And so we meet again, I try to regain my composure as the wave of panic comes over me. You try to regain your ability to stand and ask me to take you home. I feel alone as we sleep in the same bed. You’re different now, you snore. I’m different now, I try to be indifferent now. Keeping it easy with the cautious bachelor, shaking things up as I learn to be alone. I don’t think I could hurt you anymore and yet I try to keep my heart concealed as to not disrupt my lessons of solitude that seem to add a glow and smile to my face. As I huddle to you in the dark for warmth, I know you will be cold in the morning. We laugh as our visit comes to a close. Another confusing rendezvous as I try to keep my obsessions loose.
Now for something real and less poetic:
I turn 25 on Thursday. I just broke up with my boyfriend of 4 years because it didn’t feel like he was in love with me, we were best friends but that is where it ended. Such a romantic as myself needs much more. I just moved home to live with my parents and find a job in my hometown. I anticipate much more on the subject of old crushes and hopefully some new ones, all while trying to find myself as a happy independent girl.

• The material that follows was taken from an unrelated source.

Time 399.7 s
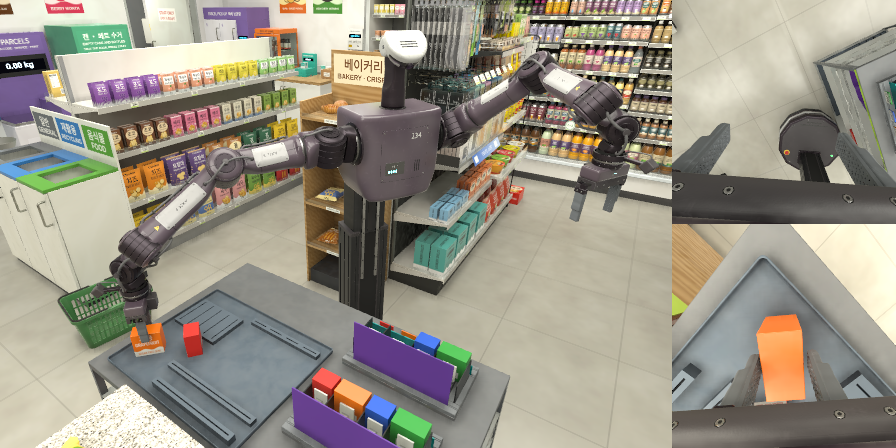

I’m tired of carrying torches but I need some way to see in the dark.
December 27, 2009
December 20, 2009
I find myself coming home to a sky full of stars as the moon waxes and wanes to the tune of my breaking heart. This lesson in loneliness is more than I can bare and yet I continue to contemplate and wager the benefits of a life of solitude. I watch and want for you as your life falls apart whilst you are trying to build and change it into something new. People pulling you in every direction, I do my best to keep silent and scream only behind your back as to not further disrupt your ecosystem of confusion. In time the pieces will fall into place but for now I wait, want and continue learning loneliness. No amount of heavy drink or dancing can soothe away the pain of an unrequited infatuation, but I continue to substitute simple glances for actual substance. Your touch is too much while it means little to you, I have started to tumble down this rabbit hole, and each night I spend in solitude I start to convince myself of an exit strategy or how to dig deeper.
December 12, 2009
I can see your hand there, in the shadows of my mind. As I wake I dream of you, as I study my own hands I think of yours. Your long fingers running through your hair, why is it that I cannot forget you? And why is it that I only let myself remember the romantic stupor inducing times? I still dream of you in sleep, I ask you to acquiesce to me while you drive away laughing at the thought, as well as the unnecessary vocabulary use. In the past I was able to put thoughts of you aside but now that we reside on the same coastline and keep the same hours I can't help but dwell on thoughts and dreams of you. However fleeting they may be these thoughts keep my head above water while I continue to drown in listlessness. Doors open and unlock around me, I am searching for some kind of door that will end this flood I am hiding in. I do wonder what will happen first; will the shadows of my mind forget your hands or will the waters overcome what's left of my dreams?